I was reading this linked question and the following paragraphs stood out to me:
For example x86 and 68000 had instructions which access memory two or more times. Each memory access could cause a page fault. Hence the CPU must either roll-back the incomplete instruction and save enough state to re-run the instruction from the start, or save enough state to pick up and continue the incomplete instruction. In either case, that might be millions or even billions of instructions later, with other instructions in between also suffering page faults.
...So 'incomplete instruction exceptions' save different state on the stack, and hence have to be handled differently for normal interrupts.
Today, CPU architectures except for x86 by and large don't permit multiple memory accesses per instruction. That said, I am wondering historically what addressing modes, and CPU state (such as a page fault in the middle of an instruction) would require special state to be saved to restore processor state? Additionally, what CPU state would conceptually need to be saved?
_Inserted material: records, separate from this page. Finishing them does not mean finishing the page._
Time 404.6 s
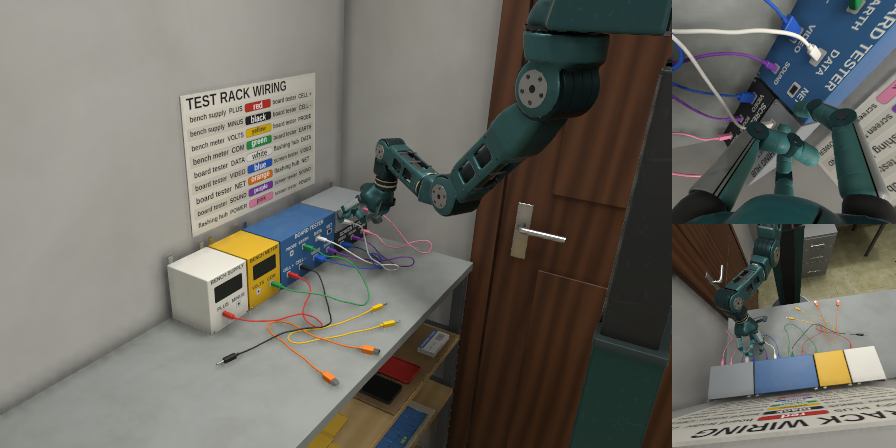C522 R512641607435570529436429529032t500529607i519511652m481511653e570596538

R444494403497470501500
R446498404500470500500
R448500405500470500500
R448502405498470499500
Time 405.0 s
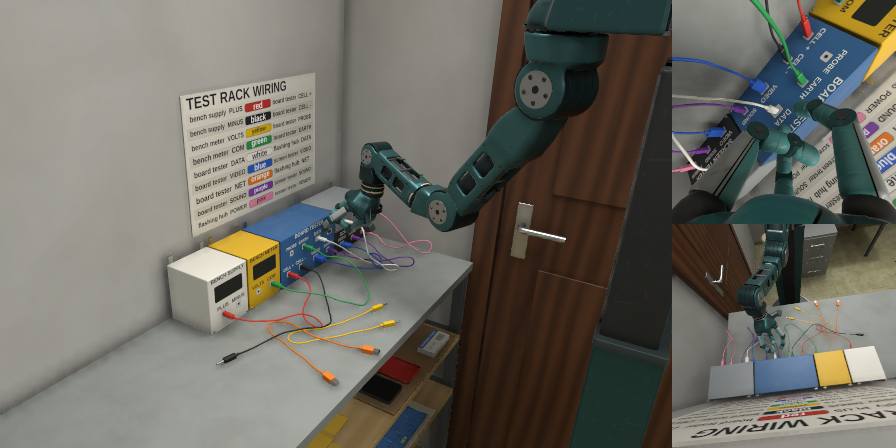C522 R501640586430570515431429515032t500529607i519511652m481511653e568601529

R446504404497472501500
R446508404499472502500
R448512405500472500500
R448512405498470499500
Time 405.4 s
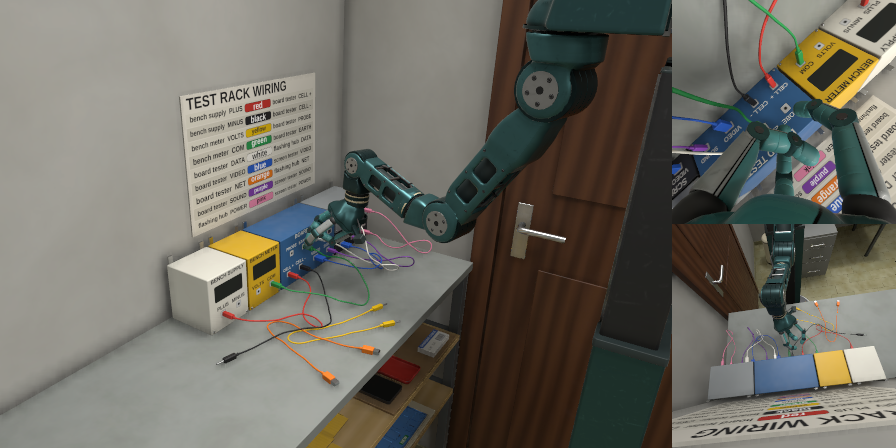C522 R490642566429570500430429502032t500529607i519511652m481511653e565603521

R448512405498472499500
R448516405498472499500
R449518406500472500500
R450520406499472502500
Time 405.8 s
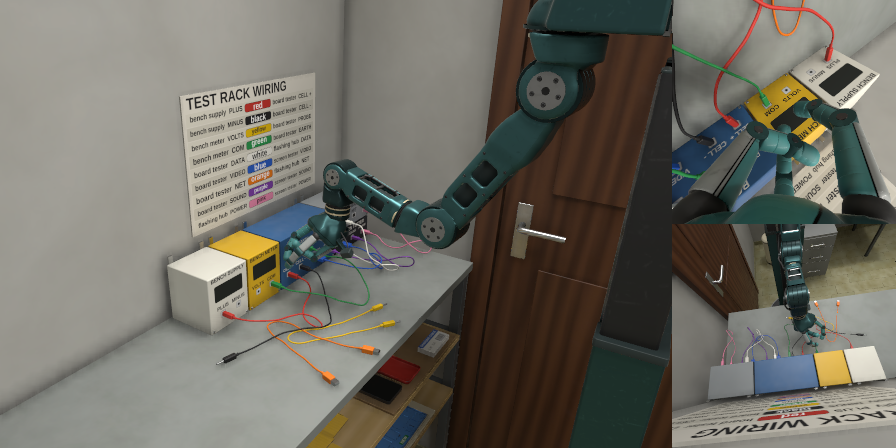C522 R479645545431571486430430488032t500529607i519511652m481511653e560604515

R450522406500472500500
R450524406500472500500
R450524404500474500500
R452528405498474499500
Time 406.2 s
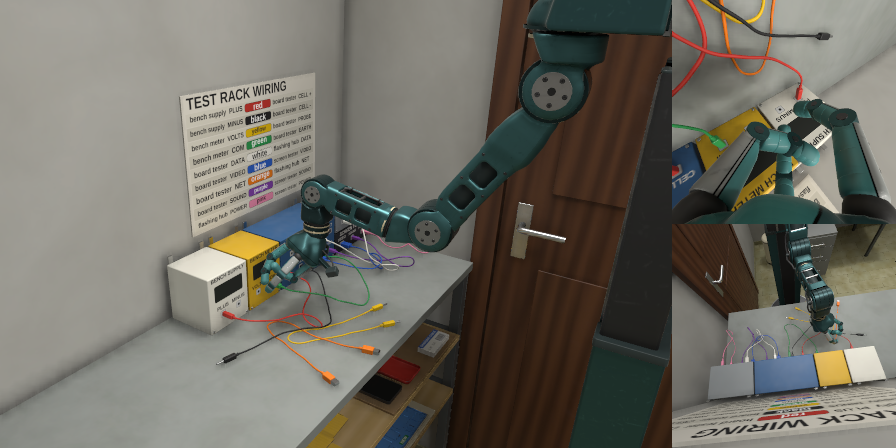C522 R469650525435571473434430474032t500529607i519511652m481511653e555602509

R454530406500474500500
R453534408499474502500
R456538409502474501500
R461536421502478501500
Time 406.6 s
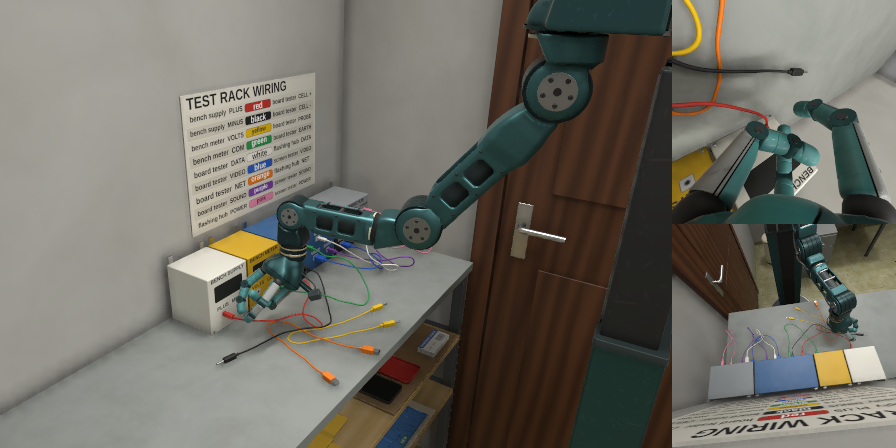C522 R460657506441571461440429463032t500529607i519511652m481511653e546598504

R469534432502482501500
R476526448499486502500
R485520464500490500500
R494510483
For the remainder of this question, assume I have a CPU that restarts an instruction on page fault (x86), and one that stops in the middle of an instruction on page fault (68k).
Also assume these CPUs are is a in-order CISC-like; they allow both src and dst to be memory operands for MOVing data and arithmetic operations can access memory directly. This creates an ISA where insns can have multiple memory accesses. Additionally, ignore complications caused by pipelining. I'll ask about x86's edge cases, as alluded to, as a separate question.
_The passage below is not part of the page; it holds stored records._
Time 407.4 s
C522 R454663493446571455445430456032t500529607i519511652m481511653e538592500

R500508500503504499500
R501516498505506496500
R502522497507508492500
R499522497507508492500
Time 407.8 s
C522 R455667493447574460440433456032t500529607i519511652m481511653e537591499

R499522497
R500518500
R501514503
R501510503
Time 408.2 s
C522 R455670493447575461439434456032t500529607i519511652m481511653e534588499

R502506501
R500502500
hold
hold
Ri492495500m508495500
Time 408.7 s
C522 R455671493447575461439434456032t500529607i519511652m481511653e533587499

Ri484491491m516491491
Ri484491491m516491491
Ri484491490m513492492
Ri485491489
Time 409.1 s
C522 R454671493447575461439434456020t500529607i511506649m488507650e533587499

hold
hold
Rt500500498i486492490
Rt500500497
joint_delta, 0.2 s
I can think of only two badly-behaved historical addressing modes offhand- pre decrement and post-increment. Additionally, an instruction that spans a page boundary can cause issues.
- Pre-decrement/Post-increment
- On a "restart on page fault" CPU, state for a faulting pre-decrement would need to be able to revert the dec/incremented register, regardless of why the instruction faulted (span page boundary or page fault on access); decrement would occur before any memory access, but increment will occur between memory access on MOV.
Instruction spans pages
- On "restart on page fault" CPU, an instruction may have started already while waiting for the remaining instruction bytes. So the instruction boundary needs to be known to refetch (as well as state to revert side effects of the insn's addressing mode) after the page fault handler runs.
AFAICT, the only state that needs to be saved on a CPU that "stops in the middle of an insn on a fault" is "how far the instruction proceeded" before the fault, and continue from that point, regardless of fault reason. Registers need need not be reverted, and I don't even think the "fault reason" needs to be saved.
Is my explanation/understanding accurate? Are there any other CPU state and addressing modes (plus their combinations) that I should consider?